23 September 2021 The Future is the Product of the Past

Archaeologists have discovered the origins a Herefordshire Stone Age monument

Archaeologists have finally uncovered the mysterious origins of Arthur’s Stone, named after the mysterious legends of King Arthur, who inspired the ‘stone table’ in The Lion, the Witch, and the Wardrobe.

Archaeologists from the Universities of Manchester and Cardiff have identified the origins of Arthur’s Stone, one of the most well-known Stone Age monuments in the United Kingdom.

Professor Julian Thomas of Manchester, who supervised the dig, said the majestic Herefordshire tomb is related to adjacent 6,000-year-old ‘halls of the dead’ found by a team led by Professor Thomas in 2013.

This is the first time Arthur’s Stone, which dates back to 3,700BC and is located on a mountaintop outside the village of Dorstone, has been properly excavated.

Archaeologists thought that its large capstone, erected on a series of supporting stones, and smaller chamber with a right-angled passage were stood within of a wedge-shaped stone cave, similar to those seen in the Cotswolds and South Wales.

However, Professor Thomas and Prof Keith Ray of Cardiff University demonstrated that the monument originally stretched into a field directly to the south of the grave.

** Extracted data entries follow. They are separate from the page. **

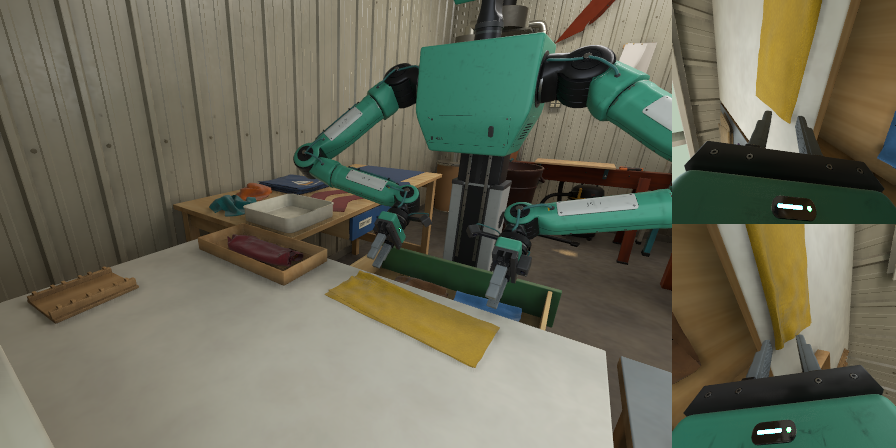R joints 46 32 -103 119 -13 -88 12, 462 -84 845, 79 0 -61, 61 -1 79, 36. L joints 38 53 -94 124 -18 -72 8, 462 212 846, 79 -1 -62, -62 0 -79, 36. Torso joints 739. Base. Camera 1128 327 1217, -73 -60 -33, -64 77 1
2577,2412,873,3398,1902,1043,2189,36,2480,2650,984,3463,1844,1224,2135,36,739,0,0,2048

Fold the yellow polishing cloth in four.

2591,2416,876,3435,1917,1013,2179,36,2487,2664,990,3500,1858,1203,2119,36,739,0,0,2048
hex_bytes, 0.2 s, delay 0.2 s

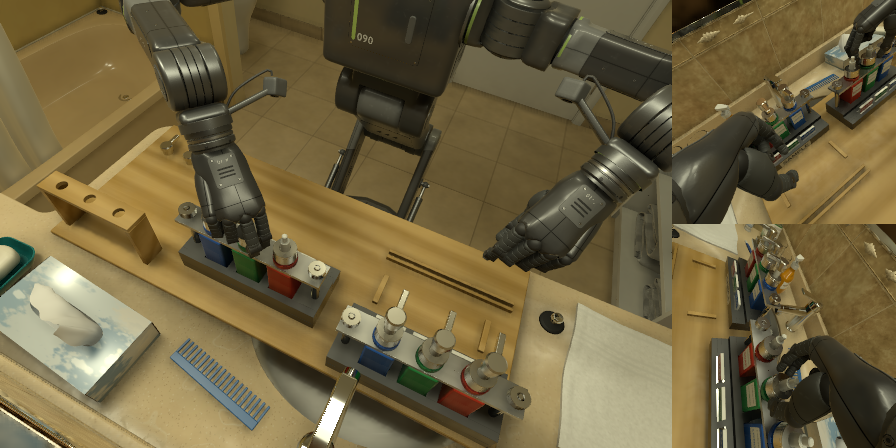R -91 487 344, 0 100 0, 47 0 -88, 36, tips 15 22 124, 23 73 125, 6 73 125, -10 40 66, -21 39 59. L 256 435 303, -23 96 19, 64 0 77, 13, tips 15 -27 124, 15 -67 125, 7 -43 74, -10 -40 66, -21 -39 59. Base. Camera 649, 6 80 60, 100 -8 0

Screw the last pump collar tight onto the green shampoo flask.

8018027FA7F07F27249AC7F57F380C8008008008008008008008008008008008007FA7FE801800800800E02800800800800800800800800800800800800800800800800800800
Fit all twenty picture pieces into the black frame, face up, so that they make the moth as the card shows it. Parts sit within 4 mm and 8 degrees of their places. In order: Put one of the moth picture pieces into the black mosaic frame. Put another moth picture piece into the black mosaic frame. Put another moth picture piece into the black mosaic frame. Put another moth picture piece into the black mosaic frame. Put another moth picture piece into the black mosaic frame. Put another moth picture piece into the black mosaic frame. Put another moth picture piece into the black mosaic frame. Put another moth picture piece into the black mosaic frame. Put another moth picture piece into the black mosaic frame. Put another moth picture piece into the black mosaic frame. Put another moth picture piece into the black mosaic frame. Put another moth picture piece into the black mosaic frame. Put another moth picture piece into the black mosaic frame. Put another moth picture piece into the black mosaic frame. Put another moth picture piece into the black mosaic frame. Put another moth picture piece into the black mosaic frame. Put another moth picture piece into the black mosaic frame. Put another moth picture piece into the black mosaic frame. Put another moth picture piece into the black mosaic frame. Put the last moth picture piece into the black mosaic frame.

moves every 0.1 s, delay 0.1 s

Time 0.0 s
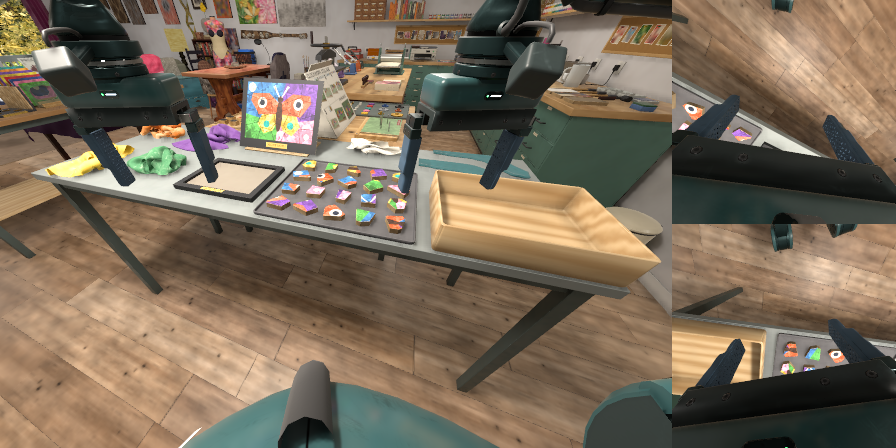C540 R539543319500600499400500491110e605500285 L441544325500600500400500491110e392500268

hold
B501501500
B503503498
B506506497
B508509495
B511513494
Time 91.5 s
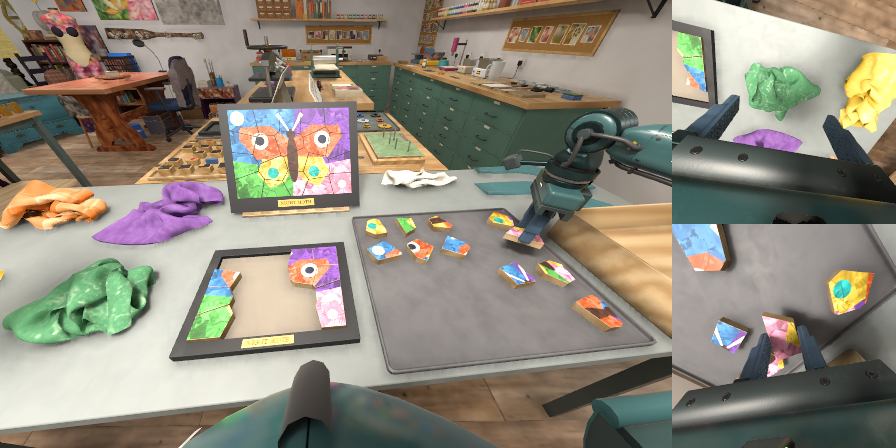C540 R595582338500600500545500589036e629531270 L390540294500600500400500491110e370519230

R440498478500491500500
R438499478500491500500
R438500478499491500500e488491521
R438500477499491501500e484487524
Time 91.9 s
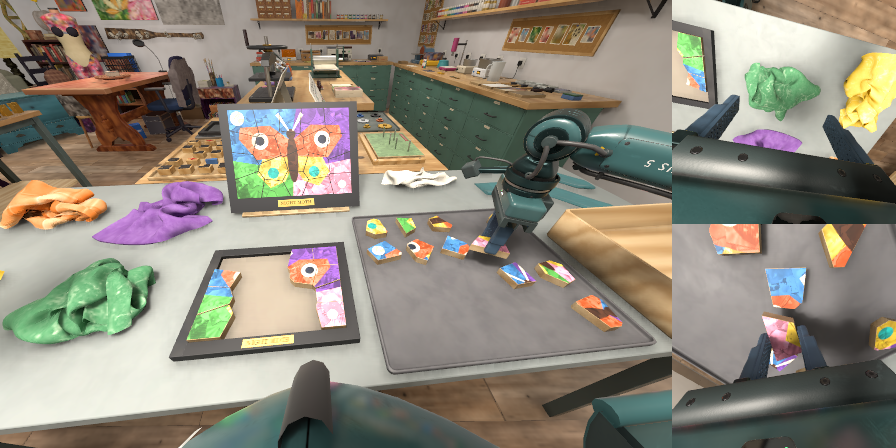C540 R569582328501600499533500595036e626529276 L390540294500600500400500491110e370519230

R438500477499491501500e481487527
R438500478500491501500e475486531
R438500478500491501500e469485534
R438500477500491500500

An excavation by the Universities of Manchester and Cardiff (pictured) has revealed that Arthur's Stone was once part of a much larger ceremonial landscape than previously thought
An excavation by the Universities of Manchester and Cardiff (pictured) has revealed that Arthur’s Stone was once part of a much larger ceremonial landscape than previously thought. Photo: The University of Manchester

Archeologists found that the tomb was once a large mound of piled turf held together by a fence of upright posts arranged in a narrow wall encircling the mound.

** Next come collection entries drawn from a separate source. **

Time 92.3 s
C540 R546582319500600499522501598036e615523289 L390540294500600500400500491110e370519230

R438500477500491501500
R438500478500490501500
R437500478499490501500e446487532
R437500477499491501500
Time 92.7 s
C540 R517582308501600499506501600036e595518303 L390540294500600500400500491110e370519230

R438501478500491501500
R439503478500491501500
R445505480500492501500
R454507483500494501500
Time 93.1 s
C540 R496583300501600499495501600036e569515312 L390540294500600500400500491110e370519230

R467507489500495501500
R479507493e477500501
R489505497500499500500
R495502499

This long mound extended onto an adjacent field before collapsing due to decay. After then, the mound was reconstructed in a slightly altered orientation.

Professors Julian Thomas of Manchester University and Keith Ray of Cardiff University believe the first mound faced Dorstone Hill, while the second pointed to a location to the southeast between Skirrid Hill and Garway Hill.

“Although Arthur’s Stone is an iconic Megalithic monument of international importance, its origins had been unclear until now. Being able to shine a light on this astonishing 5700-year-old tomb is exciting, and helps to tell the story of our origins” Professor Julian Thomas said.